Den Sündopferstier aber und den Sündopferbock, deren Blut hineingebracht worden ist, um im innersten Heiligtum zur Vollziehung der Sühnehandlungen zu dienen, soll man vor das Lager hinausschaffen und ihre Felle, ihr Fleisch und ihren Eingeweideinhalt im Feuer verbrennen.
28 Die ze verbrand heeft, moet zijn kleren wassen en een bad nemen; dan eerst mag hij in de legerplaats komen.
Der (Mann), welcher die Verbrennung besorgt hat, muß seine Kleider waschen und ein Wasserbad nehmen: dann darf er wieder ins Lager kommen.«
29 Dit is voor u een eeuwig geldende wet: Op de tiende dag van de zevende maand moet ge boete doen en u van alle arbeid onthouden; dit geldt zowel voor den ingezetene als den vreemdeling, die in uw midden woont.
»Und folgendes soll für euch eine ewiggültige Verordnung sein: Im siebten Monat, am zehnten Tage des Monats, sollt ihr eure Seelen beugen und dürft keinerlei Arbeit verrichten, weder der Einheimische noch der Fremdling, der sich bei euch aufhält;
30 Want op die dag zal men de verzoeningsplechtigheid voor u verrichten, om u te reinigen, en zult ge van al uw zonden voor het aanschijn van Jahweh worden bevrijd.
denn an diesem Tage erwirkt man für euch Sühne, um euch zu reinigen: von all euren Sünden sollt ihr da vor dem HERRN rein werden.
31 Het moet voor u een volkomen rustdag zijn, waarop ge boete moet doen; dit is een eeuwig geldende wet.
Ein Tag völliger Ruhe soll es für euch sein, und ihr sollt fasten; das ist eine ewiggültige Verordnung.

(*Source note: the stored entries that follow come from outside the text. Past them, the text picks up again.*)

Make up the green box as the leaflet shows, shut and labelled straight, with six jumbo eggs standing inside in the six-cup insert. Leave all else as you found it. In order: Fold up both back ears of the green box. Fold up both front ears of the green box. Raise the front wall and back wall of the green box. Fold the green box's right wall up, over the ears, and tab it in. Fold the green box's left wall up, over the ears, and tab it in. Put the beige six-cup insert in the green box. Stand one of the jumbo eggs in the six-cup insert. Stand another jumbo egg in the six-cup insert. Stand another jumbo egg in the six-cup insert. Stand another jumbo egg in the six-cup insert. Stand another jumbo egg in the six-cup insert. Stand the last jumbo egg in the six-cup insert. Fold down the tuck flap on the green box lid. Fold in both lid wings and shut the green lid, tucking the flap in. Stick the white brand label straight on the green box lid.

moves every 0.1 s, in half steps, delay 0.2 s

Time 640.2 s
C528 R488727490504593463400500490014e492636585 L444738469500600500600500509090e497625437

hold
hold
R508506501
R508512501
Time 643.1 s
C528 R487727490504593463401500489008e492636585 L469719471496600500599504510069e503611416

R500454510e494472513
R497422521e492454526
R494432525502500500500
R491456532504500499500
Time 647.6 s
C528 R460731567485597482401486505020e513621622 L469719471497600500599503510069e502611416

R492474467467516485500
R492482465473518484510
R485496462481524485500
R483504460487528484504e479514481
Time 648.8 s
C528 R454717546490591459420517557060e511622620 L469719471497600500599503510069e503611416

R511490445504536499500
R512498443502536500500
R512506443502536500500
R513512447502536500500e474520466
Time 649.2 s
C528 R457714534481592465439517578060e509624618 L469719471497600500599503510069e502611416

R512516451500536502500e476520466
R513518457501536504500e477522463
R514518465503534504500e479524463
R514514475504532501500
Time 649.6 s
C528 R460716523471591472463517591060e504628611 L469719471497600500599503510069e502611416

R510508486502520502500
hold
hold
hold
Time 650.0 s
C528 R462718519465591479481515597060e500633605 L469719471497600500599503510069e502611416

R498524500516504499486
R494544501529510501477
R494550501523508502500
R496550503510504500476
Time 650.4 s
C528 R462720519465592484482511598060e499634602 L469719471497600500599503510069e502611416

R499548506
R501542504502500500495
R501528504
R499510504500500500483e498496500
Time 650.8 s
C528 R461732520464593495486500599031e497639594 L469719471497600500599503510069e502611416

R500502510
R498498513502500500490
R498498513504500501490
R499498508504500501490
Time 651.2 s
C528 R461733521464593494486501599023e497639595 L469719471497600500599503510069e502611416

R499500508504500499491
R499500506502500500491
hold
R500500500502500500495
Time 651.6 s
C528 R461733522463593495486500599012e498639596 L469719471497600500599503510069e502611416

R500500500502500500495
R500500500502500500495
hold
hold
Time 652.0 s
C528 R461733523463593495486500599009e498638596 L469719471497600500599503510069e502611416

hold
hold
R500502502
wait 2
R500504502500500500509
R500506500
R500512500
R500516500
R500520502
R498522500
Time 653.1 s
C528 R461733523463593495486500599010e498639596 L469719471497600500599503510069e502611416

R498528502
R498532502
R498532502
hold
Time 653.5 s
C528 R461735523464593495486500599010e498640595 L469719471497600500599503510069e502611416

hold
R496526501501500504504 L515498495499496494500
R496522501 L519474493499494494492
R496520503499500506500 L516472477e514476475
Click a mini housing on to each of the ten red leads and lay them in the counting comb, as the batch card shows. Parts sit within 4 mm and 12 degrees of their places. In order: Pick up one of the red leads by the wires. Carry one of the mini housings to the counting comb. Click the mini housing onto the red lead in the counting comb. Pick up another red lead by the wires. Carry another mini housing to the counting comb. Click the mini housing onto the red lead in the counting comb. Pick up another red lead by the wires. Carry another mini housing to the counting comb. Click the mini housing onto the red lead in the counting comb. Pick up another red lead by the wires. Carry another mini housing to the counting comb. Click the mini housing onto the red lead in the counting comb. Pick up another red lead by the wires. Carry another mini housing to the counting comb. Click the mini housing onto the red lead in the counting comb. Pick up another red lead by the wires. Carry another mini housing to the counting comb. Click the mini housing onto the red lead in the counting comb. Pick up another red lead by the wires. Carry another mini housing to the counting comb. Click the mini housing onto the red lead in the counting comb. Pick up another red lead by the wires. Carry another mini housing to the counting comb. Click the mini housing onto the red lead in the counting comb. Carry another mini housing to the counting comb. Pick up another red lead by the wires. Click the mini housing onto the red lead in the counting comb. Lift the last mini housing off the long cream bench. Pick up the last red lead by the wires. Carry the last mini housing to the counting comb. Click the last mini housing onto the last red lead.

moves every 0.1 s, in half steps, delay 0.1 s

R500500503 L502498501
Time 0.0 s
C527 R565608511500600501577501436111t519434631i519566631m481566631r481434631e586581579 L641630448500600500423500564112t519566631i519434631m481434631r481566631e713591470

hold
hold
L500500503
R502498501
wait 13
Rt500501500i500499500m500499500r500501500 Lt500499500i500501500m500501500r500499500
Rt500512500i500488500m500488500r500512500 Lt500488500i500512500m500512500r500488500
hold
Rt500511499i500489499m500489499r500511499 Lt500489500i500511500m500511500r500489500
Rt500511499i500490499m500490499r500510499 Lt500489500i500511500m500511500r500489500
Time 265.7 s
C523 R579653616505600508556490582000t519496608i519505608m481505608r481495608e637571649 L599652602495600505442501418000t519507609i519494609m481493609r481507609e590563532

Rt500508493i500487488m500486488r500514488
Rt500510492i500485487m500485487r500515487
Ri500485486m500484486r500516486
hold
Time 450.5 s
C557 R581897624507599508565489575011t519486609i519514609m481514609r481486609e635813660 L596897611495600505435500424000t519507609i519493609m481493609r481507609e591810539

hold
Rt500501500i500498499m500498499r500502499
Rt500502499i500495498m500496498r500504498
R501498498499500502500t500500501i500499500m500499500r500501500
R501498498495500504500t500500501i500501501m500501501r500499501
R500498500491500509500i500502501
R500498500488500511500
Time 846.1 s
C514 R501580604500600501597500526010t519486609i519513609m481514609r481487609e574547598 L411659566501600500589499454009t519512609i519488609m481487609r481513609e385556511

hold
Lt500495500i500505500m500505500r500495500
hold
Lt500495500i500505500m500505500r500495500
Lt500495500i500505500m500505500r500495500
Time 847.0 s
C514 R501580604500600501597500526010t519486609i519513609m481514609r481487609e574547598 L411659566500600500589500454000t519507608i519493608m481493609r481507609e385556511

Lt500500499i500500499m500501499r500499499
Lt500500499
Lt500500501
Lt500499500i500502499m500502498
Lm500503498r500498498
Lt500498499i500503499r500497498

32 De priester, dien men zal zalven en als opvolger van zijn vader tot priester zal aanstellen, moet de verzoeningsplechtigheid verrichten. Bekleed met de heilige linnen gewaden,
Die Sühnung soll aber der Priester vollziehen, den man gesalbt und in sein Amt eingesetzt haben wird, damit er an Stelle seines Vaters den Priesterdienst versehe; und er soll die leinenen Kleider, die heiligen Gewänder, anlegen
33 moet hij de verzoeningsplechtigheid verrichten voor het heilige der heiligen, voor de openbaringstent, voor het altaar, en eveneens voor de priesters en voor heel de gemeente van het volk.
und das Allerheiligste entsündigen; ebenso soll er das Offenbarungszelt und den Altar entsündigen und auch den Priestern und der gesamten Volksgemeinde Sühne erwirken.
34 Dit moet voor u een eeuwig geldende wet zijn, om eenmaal per jaar voor Israëls kinderen verzoening te verkrijgen en kwijtschelding van hun zonden. En Aäron deed, zoals Jahweh het Moses bevolen had.
Dies soll für euch eine ewiggültige Verordnung sein, daß man den Israeliten einmal im Jahr Sühne für all ihre Sünden erwirken soll.« – Und (Aaron) tat, wie der HERR dem Mose geboten hatte.